Reference inputs are fundamentally important in the context of oracles, which are primarily concerned with the dissemination of information. Prior to reference inputs, oracle designs had to contend with exclusive consumption and mitigated the challenges of concurrent use by relying on off-chain coordination, redundant publication, and explicit re-publication of spent outputs. With reference inputs, oracles can publish information on-chain once and have users access that information concurrently and non-exclusively.

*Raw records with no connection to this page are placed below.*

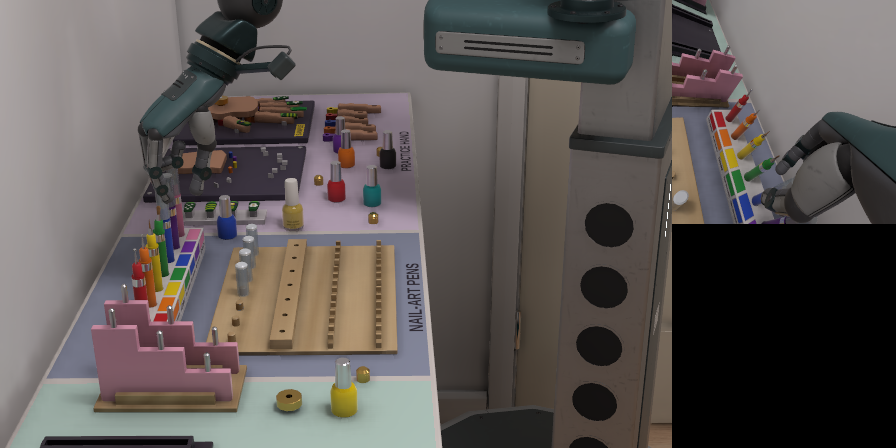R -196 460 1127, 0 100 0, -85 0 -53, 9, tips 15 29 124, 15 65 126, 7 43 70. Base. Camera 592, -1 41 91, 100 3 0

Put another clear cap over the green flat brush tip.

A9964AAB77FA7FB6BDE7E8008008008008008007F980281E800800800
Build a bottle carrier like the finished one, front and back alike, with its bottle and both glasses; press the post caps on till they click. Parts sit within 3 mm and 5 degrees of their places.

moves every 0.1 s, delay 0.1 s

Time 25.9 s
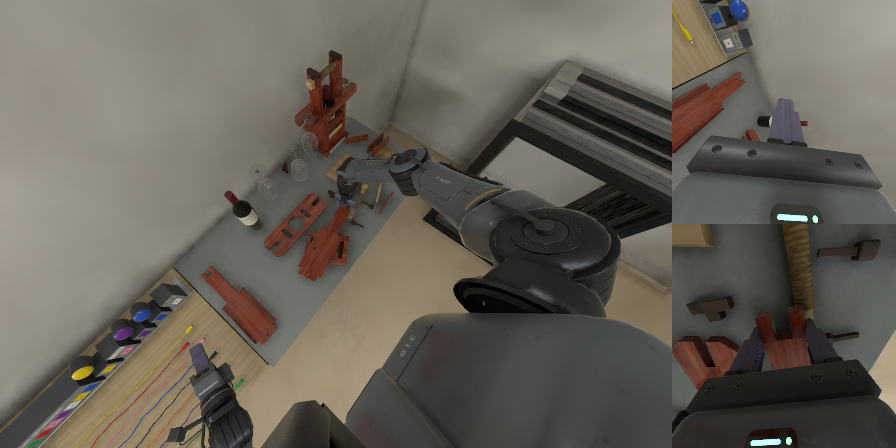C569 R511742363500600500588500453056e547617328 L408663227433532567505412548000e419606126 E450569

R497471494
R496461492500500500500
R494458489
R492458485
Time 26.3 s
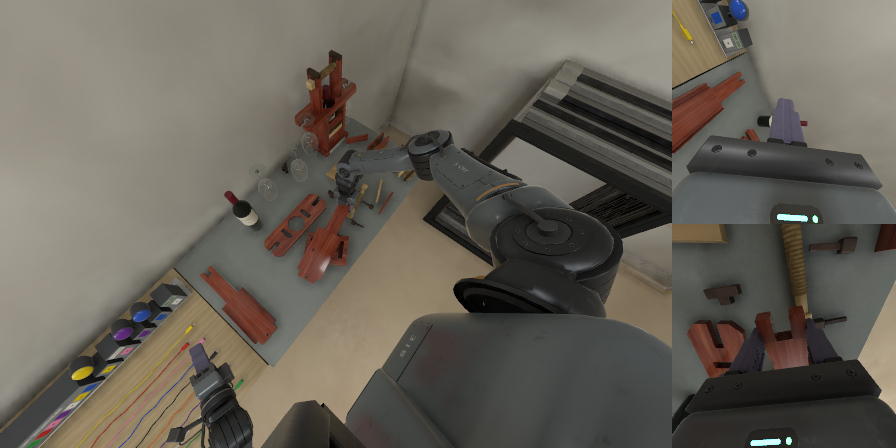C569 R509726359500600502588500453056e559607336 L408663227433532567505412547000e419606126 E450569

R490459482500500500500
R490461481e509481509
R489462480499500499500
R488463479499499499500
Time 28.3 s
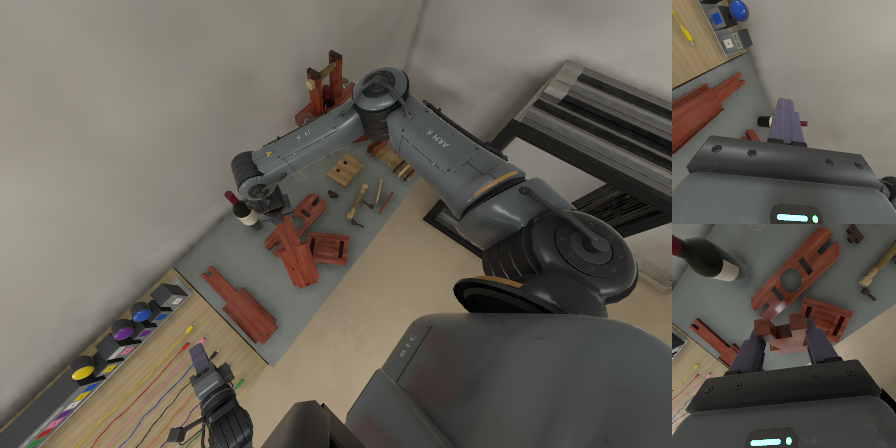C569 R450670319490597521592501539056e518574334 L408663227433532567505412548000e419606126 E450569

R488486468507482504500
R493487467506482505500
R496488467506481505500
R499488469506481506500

Reference inputs may limit our design flexibility with respect to sharing publication costs/deposits equitably across stakeholders—once information is published on-chain, and as long as it remains available on-chain, no restrictions or conditions may be placed on anyone's ability to reference it in their transactions.

This means that information from reference-input-based oracles is free to use after its first use. Freedom of information on the blockchain aligns with decentralization values and the movement to secure permissionless access to shared, open, consensus data. That said, the COOP design also allows for the introduction of sustainable business models for high-quality, boutique, and/or affordable data publication services.

Inline datums and reference scripts are tools that may be useful in pursuit of financial sustainability for the oracle protocol by reducing transaction costs and infrastructure requirements. They are not essential to the oracle design, but should prove valuable in practice.